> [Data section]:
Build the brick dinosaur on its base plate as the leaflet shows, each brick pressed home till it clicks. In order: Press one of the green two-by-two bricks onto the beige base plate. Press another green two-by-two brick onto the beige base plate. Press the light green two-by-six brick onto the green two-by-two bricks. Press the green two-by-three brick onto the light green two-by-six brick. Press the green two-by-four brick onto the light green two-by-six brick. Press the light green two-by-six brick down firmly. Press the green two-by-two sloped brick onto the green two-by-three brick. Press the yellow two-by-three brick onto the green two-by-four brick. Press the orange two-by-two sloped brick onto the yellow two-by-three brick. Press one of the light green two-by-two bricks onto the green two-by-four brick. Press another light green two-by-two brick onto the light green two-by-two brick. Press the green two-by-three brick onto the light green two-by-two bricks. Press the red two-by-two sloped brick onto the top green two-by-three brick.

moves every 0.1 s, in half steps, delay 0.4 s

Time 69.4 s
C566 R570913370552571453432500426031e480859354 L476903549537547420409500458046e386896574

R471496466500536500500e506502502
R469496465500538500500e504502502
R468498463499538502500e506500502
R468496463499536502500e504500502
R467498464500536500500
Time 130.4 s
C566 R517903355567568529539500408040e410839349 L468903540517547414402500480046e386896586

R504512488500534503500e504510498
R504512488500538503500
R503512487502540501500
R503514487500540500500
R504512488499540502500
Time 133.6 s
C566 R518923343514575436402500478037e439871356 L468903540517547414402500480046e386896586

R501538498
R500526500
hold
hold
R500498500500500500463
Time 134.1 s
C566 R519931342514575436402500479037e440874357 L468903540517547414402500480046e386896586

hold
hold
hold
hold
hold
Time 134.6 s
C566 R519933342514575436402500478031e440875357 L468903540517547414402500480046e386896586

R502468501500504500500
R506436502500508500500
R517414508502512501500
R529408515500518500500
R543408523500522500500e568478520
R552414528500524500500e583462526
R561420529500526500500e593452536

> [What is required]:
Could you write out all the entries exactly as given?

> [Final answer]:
Build the brick dinosaur on its base plate as the leaflet shows, each brick pressed home till it clicks. In order: Press one of the green two-by-two bricks onto the beige base plate. Press another green two-by-two brick onto the beige base plate. Press the light green two-by-six brick onto the green two-by-two bricks. Press the green two-by-three brick onto the light green two-by-six brick. Press the green two-by-four brick onto the light green two-by-six brick. Press the light green two-by-six brick down firmly. Press the green two-by-two sloped brick onto the green two-by-three brick. Press the yellow two-by-three brick onto the green two-by-four brick. Press the orange two-by-two sloped brick onto the yellow two-by-three brick. Press one of the light green two-by-two bricks onto the green two-by-four brick. Press another light green two-by-two brick onto the light green two-by-two brick. Press the green two-by-three brick onto the light green two-by-two bricks. Press the red two-by-two sloped brick onto the top green two-by-three brick.

moves every 0.1 s, in half steps, delay 0.4 s

Time 69.4 s
C566 R570913370552571453432500426031e480859354 L476903549537547420409500458046e386896574

R471496466500536500500e506502502
R469496465500538500500e504502502
R468498463499538502500e506500502
R468496463499536502500e504500502
R467498464500536500500
Time 130.4 s
C566 R517903355567568529539500408040e410839349 L468903540517547414402500480046e386896586

R504512488500534503500e504510498
R504512488500538503500
R503512487502540501500
R503514487500540500500
R504512488499540502500
Time 133.6 s
C566 R518923343514575436402500478037e439871356 L468903540517547414402500480046e386896586

R501538498
R500526500
hold
hold
R500498500500500500463
Time 134.1 s
C566 R519931342514575436402500479037e440874357 L468903540517547414402500480046e386896586

hold
hold
hold
hold
hold
Time 134.6 s
C566 R519933342514575436402500478031e440875357 L468903540517547414402500480046e386896586

R502468501500504500500
R506436502500508500500
R517414508502512501500
R529408515500518500500
R543408523500522500500e568478520
R552414528500524500500e583462526
R561420529500526500500e593452536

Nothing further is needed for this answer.